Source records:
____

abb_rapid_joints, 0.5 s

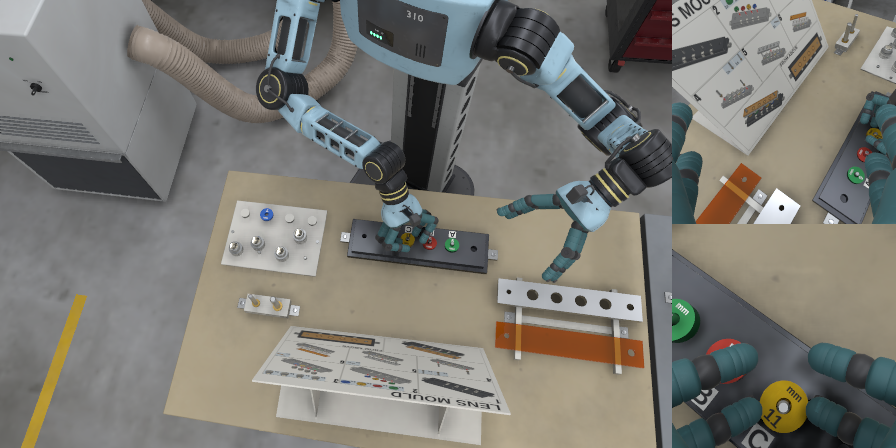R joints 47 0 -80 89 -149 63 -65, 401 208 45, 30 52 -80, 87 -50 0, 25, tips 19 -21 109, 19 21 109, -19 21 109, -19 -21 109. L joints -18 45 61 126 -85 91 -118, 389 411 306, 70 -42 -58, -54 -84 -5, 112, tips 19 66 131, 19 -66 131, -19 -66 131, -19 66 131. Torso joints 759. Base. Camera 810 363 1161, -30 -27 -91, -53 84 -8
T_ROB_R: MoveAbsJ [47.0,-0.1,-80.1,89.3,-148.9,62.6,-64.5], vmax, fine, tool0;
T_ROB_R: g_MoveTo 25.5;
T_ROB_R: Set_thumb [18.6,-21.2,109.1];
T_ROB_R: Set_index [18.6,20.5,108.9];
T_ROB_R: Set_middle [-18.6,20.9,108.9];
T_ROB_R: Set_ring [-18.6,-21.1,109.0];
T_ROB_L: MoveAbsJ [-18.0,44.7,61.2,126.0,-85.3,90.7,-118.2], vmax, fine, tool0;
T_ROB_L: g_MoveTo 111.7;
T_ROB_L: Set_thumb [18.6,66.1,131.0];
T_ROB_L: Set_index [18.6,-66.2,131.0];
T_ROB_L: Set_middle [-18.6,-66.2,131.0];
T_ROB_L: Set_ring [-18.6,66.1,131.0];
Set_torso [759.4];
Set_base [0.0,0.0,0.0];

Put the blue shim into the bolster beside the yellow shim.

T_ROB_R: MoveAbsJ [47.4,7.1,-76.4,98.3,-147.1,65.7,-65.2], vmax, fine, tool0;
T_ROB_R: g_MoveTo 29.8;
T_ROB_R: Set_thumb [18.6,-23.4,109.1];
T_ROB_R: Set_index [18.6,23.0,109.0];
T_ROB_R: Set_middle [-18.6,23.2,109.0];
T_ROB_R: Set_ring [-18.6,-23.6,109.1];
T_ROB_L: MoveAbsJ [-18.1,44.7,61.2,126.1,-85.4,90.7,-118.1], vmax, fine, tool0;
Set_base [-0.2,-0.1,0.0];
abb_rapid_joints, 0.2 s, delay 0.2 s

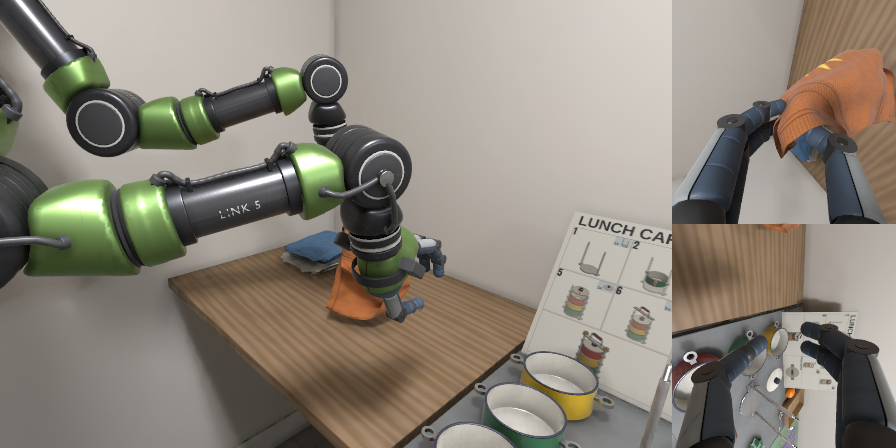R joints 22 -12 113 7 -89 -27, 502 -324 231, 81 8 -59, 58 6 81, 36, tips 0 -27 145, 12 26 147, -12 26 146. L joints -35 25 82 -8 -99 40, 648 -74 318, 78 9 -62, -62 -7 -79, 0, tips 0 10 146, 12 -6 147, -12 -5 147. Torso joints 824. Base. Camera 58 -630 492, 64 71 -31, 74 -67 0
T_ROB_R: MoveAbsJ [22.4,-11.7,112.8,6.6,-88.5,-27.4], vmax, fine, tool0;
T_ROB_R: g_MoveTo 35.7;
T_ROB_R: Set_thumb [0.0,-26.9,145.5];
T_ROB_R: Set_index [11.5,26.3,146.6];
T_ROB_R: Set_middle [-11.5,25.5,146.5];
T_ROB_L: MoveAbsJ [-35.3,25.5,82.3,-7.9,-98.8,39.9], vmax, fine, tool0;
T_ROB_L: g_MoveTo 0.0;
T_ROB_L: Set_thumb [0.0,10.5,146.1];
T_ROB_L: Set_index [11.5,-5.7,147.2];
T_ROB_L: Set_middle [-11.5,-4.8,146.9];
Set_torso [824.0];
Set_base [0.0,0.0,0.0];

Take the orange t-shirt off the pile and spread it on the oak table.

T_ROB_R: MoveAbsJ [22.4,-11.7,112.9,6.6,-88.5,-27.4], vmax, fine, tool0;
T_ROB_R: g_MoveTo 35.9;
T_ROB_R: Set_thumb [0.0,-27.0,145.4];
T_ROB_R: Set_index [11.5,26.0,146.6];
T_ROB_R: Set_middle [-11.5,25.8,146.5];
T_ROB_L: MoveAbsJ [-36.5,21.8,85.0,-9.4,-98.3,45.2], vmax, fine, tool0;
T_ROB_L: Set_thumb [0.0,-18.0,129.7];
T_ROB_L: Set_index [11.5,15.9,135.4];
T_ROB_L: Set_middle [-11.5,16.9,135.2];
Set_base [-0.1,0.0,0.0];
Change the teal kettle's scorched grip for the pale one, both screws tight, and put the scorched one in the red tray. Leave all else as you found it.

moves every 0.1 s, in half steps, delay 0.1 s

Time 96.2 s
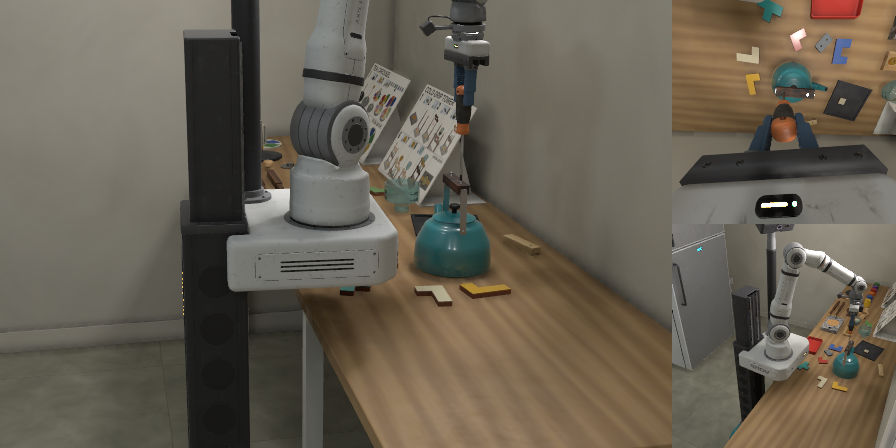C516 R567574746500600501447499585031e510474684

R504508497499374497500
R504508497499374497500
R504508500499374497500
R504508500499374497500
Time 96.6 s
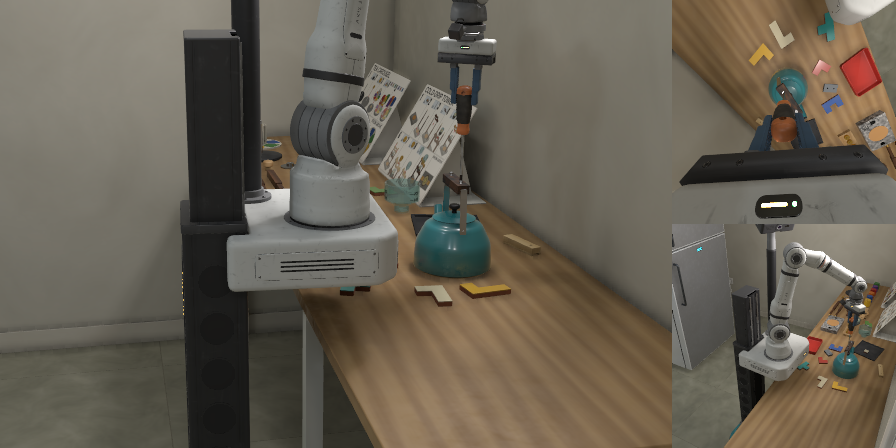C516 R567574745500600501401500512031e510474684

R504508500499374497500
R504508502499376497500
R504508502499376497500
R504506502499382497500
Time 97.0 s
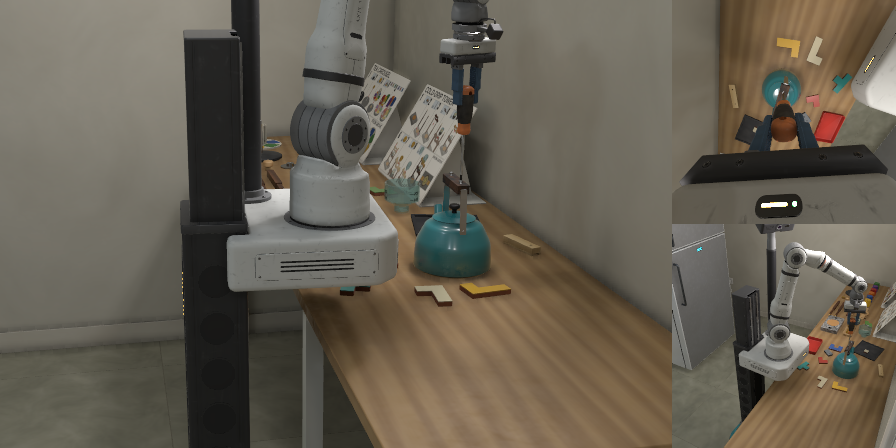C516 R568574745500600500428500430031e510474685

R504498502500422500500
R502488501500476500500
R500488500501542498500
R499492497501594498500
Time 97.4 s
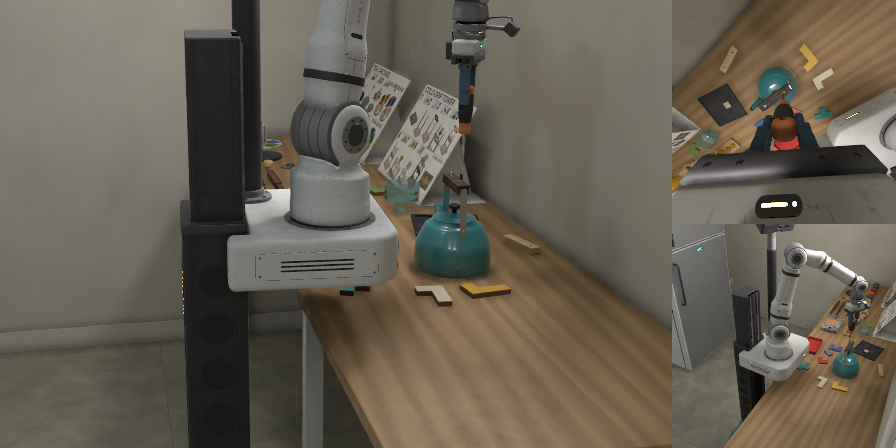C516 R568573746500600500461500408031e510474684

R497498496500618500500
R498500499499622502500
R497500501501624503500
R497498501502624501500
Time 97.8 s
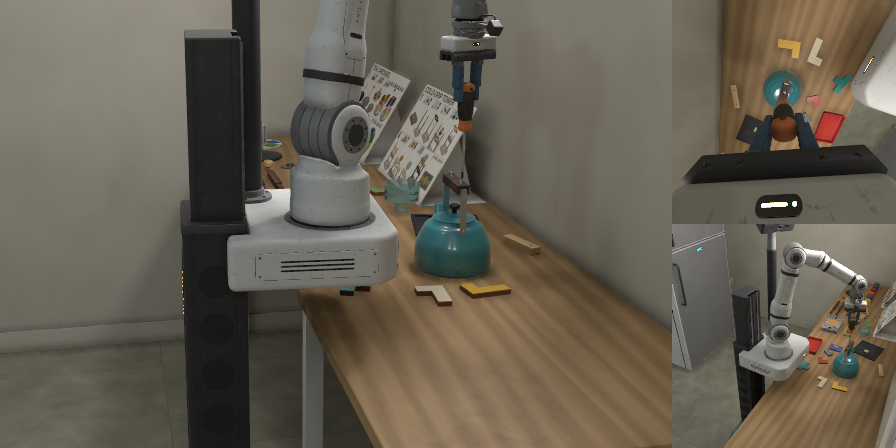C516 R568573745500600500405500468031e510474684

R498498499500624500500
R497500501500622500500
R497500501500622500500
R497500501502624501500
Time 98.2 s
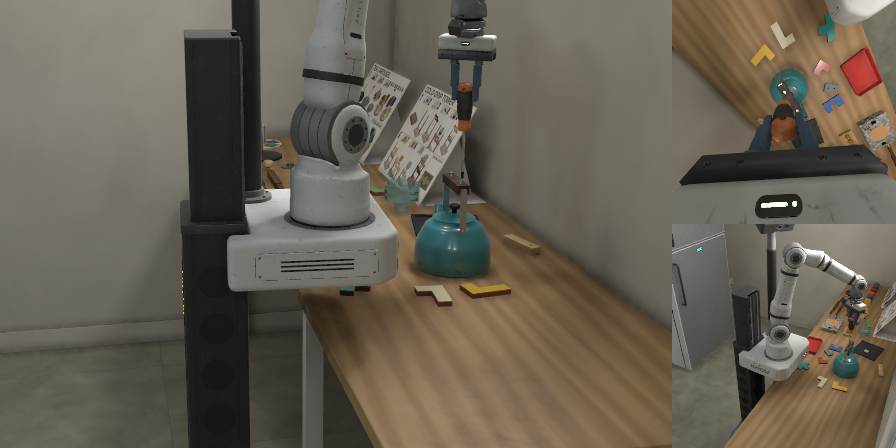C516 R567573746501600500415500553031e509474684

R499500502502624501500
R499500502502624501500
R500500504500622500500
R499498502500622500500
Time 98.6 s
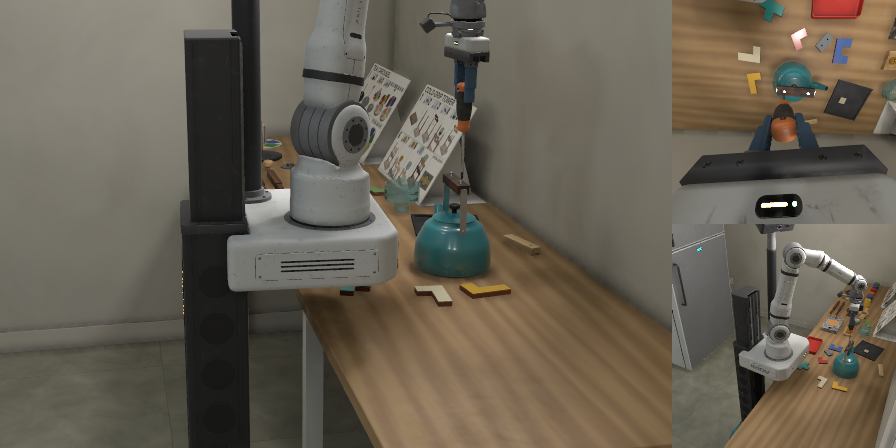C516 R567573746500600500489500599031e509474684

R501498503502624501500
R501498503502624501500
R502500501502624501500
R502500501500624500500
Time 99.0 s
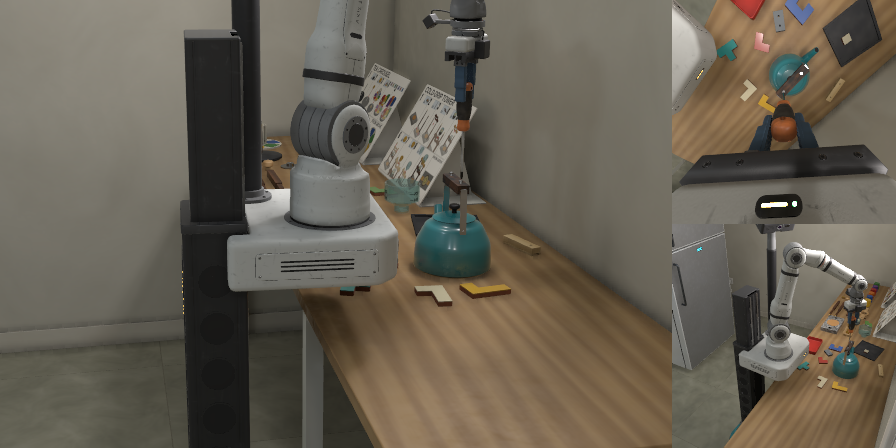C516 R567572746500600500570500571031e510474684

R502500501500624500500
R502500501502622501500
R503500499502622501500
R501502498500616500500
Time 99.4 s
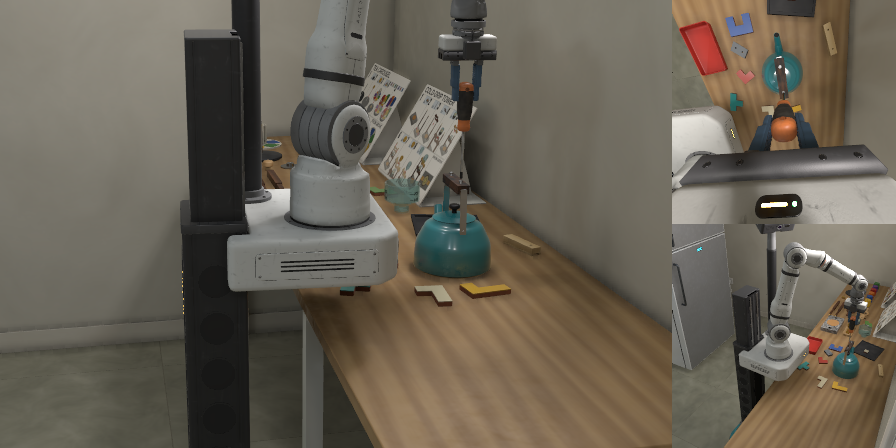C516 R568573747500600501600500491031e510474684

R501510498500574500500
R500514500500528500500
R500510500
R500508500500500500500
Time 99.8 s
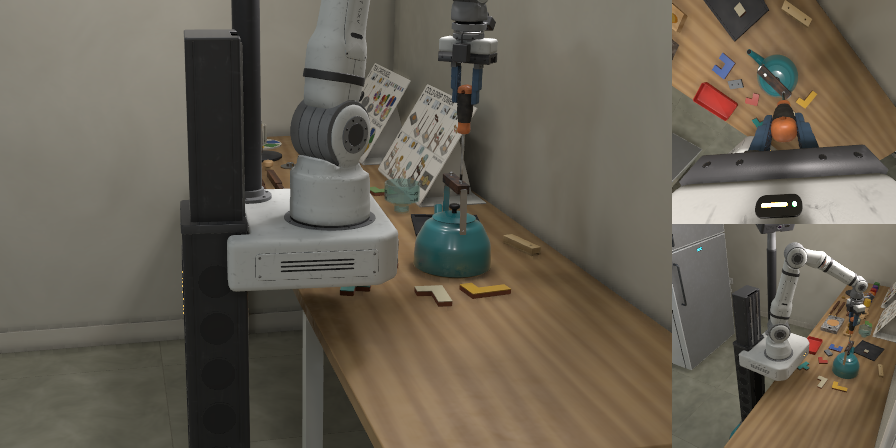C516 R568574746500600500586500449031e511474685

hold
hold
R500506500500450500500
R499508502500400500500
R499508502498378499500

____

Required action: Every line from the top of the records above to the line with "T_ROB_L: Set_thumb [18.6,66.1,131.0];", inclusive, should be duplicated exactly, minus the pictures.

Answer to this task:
abb_rapid_joints, 0.5 s

R joints 47 0 -80 89 -149 63 -65, 401 208 45, 30 52 -80, 87 -50 0, 25, tips 19 -21 109, 19 21 109, -19 21 109, -19 -21 109. L joints -18 45 61 126 -85 91 -118, 389 411 306, 70 -42 -58, -54 -84 -5, 112, tips 19 66 131, 19 -66 131, -19 -66 131, -19 66 131. Torso joints 759. Base. Camera 810 363 1161, -30 -27 -91, -53 84 -8
T_ROB_R: MoveAbsJ [47.0,-0.1,-80.1,89.3,-148.9,62.6,-64.5], vmax, fine, tool0;
T_ROB_R: g_MoveTo 25.5;
T_ROB_R: Set_thumb [18.6,-21.2,109.1];
T_ROB_R: Set_index [18.6,20.5,108.9];
T_ROB_R: Set_middle [-18.6,20.9,108.9];
T_ROB_R: Set_ring [-18.6,-21.1,109.0];
T_ROB_L: MoveAbsJ [-18.0,44.7,61.2,126.0,-85.3,90.7,-118.2], vmax, fine, tool0;
T_ROB_L: g_MoveTo 111.7;
T_ROB_L: Set_thumb [18.6,66.1,131.0];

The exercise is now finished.